Cordial Labeling of Cartesian Product between two Balanced Bipartite Graphs
DOI:
https://doi.org/10.26713/jims.v11i2.1132Keywords:
Cordial labeling, Cartesian product, Balanced bipartite graphs, Algorithm, Time complexityAbstract
Cordial Labeling finds its application in Automated Routing algorithms, Communications relevant Adhoc Networks and many others. These networks and routing paths are best represented by a set of vertices and edges which forms a complex graph. In this paper an Algorithmic approach is devised in order to cordially label some of such complex graphs formed by the Cartesian product of two Balanced Bipartite Graphs.

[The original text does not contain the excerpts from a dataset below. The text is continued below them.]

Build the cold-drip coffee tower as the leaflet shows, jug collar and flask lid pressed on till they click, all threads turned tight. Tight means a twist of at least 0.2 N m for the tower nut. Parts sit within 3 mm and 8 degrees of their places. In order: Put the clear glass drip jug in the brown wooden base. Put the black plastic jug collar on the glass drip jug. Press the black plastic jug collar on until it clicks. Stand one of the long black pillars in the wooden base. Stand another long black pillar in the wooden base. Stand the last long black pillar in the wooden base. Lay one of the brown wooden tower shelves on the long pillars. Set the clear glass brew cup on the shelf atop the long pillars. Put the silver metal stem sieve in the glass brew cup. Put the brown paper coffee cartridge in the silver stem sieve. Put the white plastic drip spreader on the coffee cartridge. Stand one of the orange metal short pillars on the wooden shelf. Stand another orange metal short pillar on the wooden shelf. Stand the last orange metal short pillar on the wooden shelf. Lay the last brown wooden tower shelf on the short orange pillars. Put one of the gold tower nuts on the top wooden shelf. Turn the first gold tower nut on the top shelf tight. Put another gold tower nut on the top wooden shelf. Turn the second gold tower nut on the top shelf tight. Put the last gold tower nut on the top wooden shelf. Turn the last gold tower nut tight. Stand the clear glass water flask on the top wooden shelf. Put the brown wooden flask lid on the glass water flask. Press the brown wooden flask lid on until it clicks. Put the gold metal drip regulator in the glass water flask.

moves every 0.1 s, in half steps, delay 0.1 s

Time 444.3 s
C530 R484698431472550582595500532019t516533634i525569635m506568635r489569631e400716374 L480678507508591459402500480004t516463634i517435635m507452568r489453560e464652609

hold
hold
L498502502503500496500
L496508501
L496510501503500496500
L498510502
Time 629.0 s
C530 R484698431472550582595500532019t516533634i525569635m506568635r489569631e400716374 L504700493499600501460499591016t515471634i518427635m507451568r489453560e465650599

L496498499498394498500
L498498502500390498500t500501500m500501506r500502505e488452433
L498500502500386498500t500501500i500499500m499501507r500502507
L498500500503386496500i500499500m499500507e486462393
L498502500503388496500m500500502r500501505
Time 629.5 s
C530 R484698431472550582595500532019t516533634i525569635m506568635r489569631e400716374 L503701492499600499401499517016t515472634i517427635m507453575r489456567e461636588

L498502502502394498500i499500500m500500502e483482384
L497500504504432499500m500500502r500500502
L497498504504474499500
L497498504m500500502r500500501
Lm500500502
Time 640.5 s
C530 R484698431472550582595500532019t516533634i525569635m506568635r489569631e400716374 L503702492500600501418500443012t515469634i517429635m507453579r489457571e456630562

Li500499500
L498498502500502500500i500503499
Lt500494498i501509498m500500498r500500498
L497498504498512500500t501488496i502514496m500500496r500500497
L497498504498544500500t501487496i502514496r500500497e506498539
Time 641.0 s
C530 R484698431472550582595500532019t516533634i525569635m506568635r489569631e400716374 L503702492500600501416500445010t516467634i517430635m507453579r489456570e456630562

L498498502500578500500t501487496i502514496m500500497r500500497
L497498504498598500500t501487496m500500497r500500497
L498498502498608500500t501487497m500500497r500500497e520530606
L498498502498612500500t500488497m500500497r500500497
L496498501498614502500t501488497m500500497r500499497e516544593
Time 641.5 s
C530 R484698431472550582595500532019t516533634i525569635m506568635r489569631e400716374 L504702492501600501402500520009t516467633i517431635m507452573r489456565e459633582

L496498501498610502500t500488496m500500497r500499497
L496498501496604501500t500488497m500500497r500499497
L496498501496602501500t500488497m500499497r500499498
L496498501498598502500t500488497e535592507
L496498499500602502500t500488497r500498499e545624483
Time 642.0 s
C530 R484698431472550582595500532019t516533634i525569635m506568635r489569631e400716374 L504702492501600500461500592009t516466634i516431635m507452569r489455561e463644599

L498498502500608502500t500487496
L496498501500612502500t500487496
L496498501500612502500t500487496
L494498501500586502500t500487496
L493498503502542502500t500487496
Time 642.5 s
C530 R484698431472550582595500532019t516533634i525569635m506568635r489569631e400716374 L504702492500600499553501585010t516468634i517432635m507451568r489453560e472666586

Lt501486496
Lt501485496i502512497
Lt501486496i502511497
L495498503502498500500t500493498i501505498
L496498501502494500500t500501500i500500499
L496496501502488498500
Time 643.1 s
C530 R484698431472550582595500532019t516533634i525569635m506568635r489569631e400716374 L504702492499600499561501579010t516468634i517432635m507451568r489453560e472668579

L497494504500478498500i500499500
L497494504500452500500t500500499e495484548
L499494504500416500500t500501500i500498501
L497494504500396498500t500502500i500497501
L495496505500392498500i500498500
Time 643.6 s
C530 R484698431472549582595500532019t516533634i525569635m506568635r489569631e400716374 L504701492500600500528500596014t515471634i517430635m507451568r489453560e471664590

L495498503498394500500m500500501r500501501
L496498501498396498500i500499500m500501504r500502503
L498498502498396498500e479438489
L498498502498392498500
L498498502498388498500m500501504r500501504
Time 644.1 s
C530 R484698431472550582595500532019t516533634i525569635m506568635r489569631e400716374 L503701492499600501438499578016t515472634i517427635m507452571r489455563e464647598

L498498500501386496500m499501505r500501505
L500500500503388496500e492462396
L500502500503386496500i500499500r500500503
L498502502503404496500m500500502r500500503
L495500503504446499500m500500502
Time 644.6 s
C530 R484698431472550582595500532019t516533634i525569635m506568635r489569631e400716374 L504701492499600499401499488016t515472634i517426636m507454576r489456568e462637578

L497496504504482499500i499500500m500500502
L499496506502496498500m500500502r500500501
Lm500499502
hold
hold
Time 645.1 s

There is an absence of a universal algorithm that could label the entire family of \(K_{n,n} \times K_{n,n}\) graphs, which is primarily because of the complexity of these graphs. We have attempted to redefine the \(K_{n,n}\) graph so that on carrying out the Cartesian product we obtain a symmetrical graph. Subsequently we design an efficient and effective algorithm for cordially labeling \(G= K_{n,n} \times K_{n,n}\). We also proof that the algorithm is running with polynomial time complexity. The results can be used to study and design algorithms for signed product cordial, total signed product cordial, prime cordial labeling etc. of the family of \(K_{n,n} \times K_{n,n}\) graphs.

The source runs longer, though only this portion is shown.